The third problem is the form nationalism has taken in today's Europe, namely its unabashedly anti-immigration, anti-multiculturalist and Islamophobic character. The villains of nationalist conspiracy theories are no longer Jews, communists or "Polish plumbers", but Muslims, bent on colonising Europe through immigration and ever-increasing birthrates. Politicians who have allowed this to happen are transformed into "collaborators", even "traitors", using political correctness as a weapon against those who wish to speak up the "truth" about the impending danger.
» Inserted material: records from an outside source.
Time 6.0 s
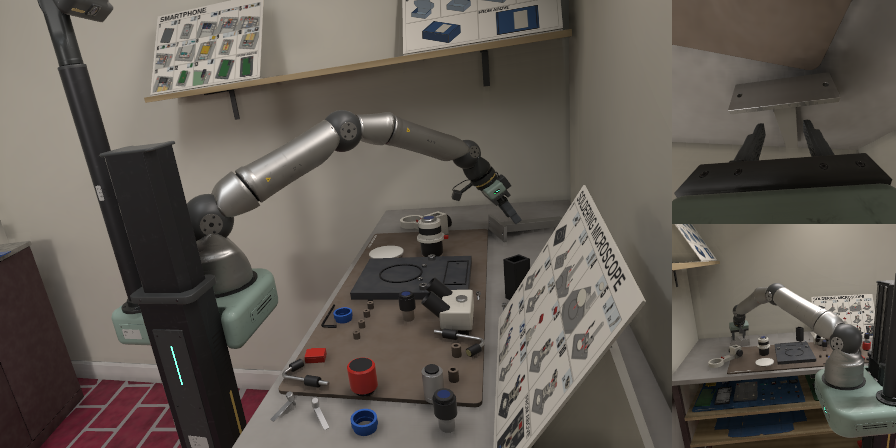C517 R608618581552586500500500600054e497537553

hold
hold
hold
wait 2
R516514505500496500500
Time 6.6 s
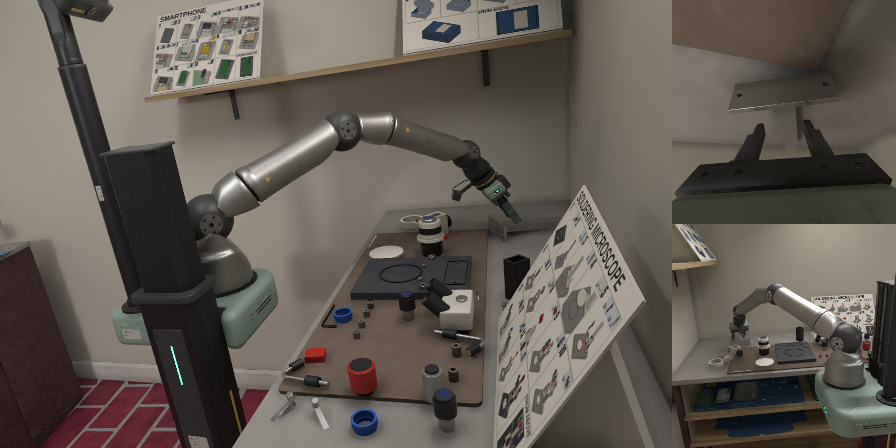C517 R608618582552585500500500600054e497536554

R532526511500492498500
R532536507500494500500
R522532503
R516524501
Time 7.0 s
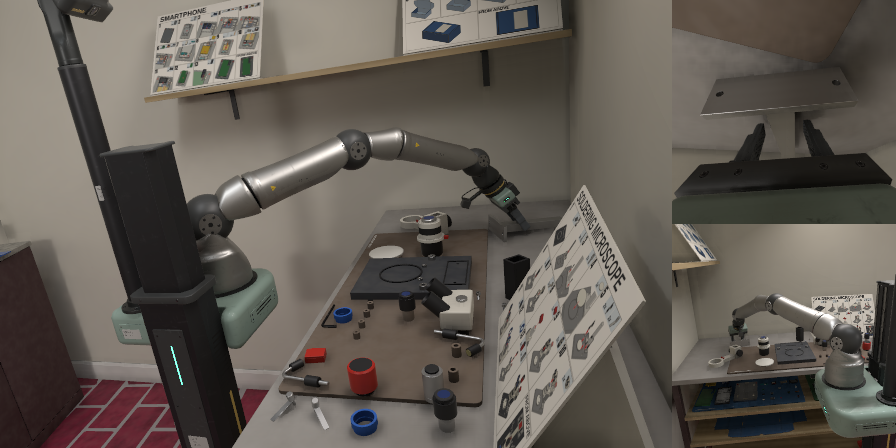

This is also evidenced by a recent survey examining attitudes among online supporters of far-right parties - carried out by the British think-tank Demos. Based on data collected from more than 10,000 Facebook followers of fourteen parties and street organisations in eleven countries, the study shows that "many join or support [populist parties and movements] because they fear that immigration and multiculturalism are destroying national (and sometimes European) values and culture" and that "many find common cause in opposing a perceived Islamification of secular liberal and Christian societies".
The way forward
The focus on nationalism here is not intended to turn it into some kind of 'meta-factor' that accounts for all aspects of the crisis that bedevils Europe today. Rather, it is to insist that it is at the heart of the normative dilemmas Europe is facing, and that the Norwegian tragedy should shake Europe out of its complacency.
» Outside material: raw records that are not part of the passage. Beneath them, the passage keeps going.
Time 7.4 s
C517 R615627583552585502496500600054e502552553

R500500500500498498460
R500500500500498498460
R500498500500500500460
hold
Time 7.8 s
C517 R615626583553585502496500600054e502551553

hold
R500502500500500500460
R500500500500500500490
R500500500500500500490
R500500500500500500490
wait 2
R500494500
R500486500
There are two important steps that Europe could take here. The first is the strip from nationalism the aura of legitimacy that has come to surround it and to take all its manifestations seriously. It may have made sense analytically to distinguish everyday, taken-for-granted forms of nationalism from its more visible, aggressive expressions in the 1980 and 1990s. No longer. Yesterday's "banal" nationalism (to use Michael Billig's term) is today blatantly exclusivist and populist. And in a context where the line separating the mainstream from the radical, the covert from the overt is blurred, it is futile to seek comfort in scholarly analyses based on outmoded distinctions between "good" and "bad" nationalism.
The second step is for Europe to realise that the world is changing, power balances are shifting, and that the old continent is itself evolving. In the longer run, Europe needs to engage in serious soul-searching and reflect on its own identity and the values it wishes to uphold and promote.
Such a process has already started in other parts of the world, notably the middle east. By its nature, it is contagious and open-ended; and it inspires the belief that, though it is impossible to change the past, it is possible to shape the future, to imagine an alternative way of being and thinking.
No one can predict where Europe's soul-searching would end. But the most positive outcome would be a Europe which addresses its insecurity over difference and pluralism, and embraces multiculturalism - not one that fetishises cultures (majority or minority), thereby hardening the boundaries between them, but one that abolishes boundaries; nurturing trust instead of fear, dialogue instead of parochialism. As Thomas Hylland Eriksen says, "the moment we cease to speak to each other", we develop a parallel universe, whether in the real world or on the internet. Europe now knows where that leads. It is time to take a different course.